Initial offline value of a shared document

aliak00 · April 12, 2021, 12:26pm

Hey, I’m hitting a slight snag where I have a situation where two (or more) people enter a document in an offline state. This document say has a initial value that can be whatever a document template defines it to be (a real example would be e.g. slatejs editor framework requires an empty first text node to be present on initialization).

Now two people go to the same document in offline mode, so both their documents are initialzed with the initial document value.

When one goes online, all good. When the other goes online, this initial document is duplicated.

So I’m wondering if there’s a way to tell yjs that “this value here is the initial value and if you see it again then ignore it and sync whatever is after”

My test app is using slate-yjs and y-websocket if that makes a difference to the approach.

I was directed here by slate-yjs btw so there may be more details in the issue I created there (https://github.com/BitPhinix/slate-yjs/issues/192)

Thanks for any help/pointers!

dmonad · April 13, 2021, 11:22am

Hi @aliak00,

I’m happy to help, but can you share a bit more insight about the application you are building? Specifically, why do you need to initialize two documents with the same value?

I assume you have something like a list of notes. As a user, I can either create a note (which involves initializing the note with some content, empty paragraph, …) or I can open an existing document (loading the Yjs document from the server or something like indexeddb).

Cheers,
Kevin

aliak00 · April 13, 2021, 7:33pm

Hi @dmonad!

Thanks for helping! The application is a collaborative editor that can possibly start in offline mode. And two people can start in offline mode in the the same globally-unique document.

SlateJS (an editor framework) requires the empty document be defined as:

{ children: [ { text: '' } ] } <-- that’s a node

Our text editor displays each node as a list item So the above node (the empty document) is displayed as a single list item:

When you press enter, you get a new list item: i.e.

So when two people create their empty document, and neither of them have entered any keys, but both of them try to go online then the yjs shared type gets both “empty nodes” in and the editor data looks like:

[ 
  { children: [ { text: '' } ] },
  { children: [ { text: '' } ] }
]

Which means each person’s empty document gets updated to show:

And I guess if we have X people go online from an empty document state then there’ll be X list items.
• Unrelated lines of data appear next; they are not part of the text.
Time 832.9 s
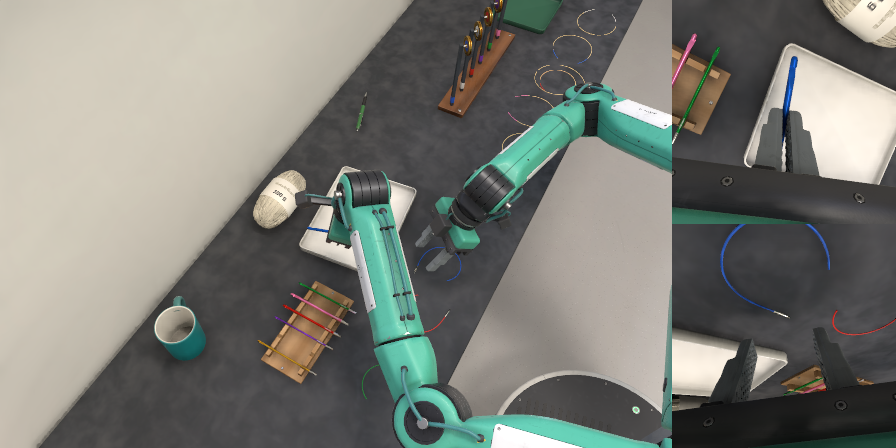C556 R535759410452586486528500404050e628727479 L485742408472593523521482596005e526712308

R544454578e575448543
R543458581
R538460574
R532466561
Even though none of them have entered any data.

Of course this is quite an edge case but I was wondering if there’s a way to handle it?

Hope that made sense. Let me know if anything is unclear.

Cheers,

Ali

dmonad · April 13, 2021, 9:07pm

My recommendation is to wait for the initial content to be synced before rendering the editor content. If you are using y-websocket, you could do:

provider.on('synced', () => {
  // you received the initial content (e.g. the empty paragraph) from the other peers
})

Does that work for you?

YousefED · April 14, 2021, 1:01pm

I’m running into similar issues whilst getting started with yJS. My scenario is the following:

I’m building a notebook-style programming environment. New users can create a new notebook by specifying a title. As soon as the notebook is created, it should be initialized with an empty “cell” (currently stored as Xml).

User’s can do the following simultaneously, whilst offline:

Create notebook “Cats”
We add an empty “cell” to the XmlFragment, so the content of the notebook YDoc will be <cell />

None of the users edit anything, they just open the blank document. Now, when both users go online, the content would become <cell /><cell />, correct?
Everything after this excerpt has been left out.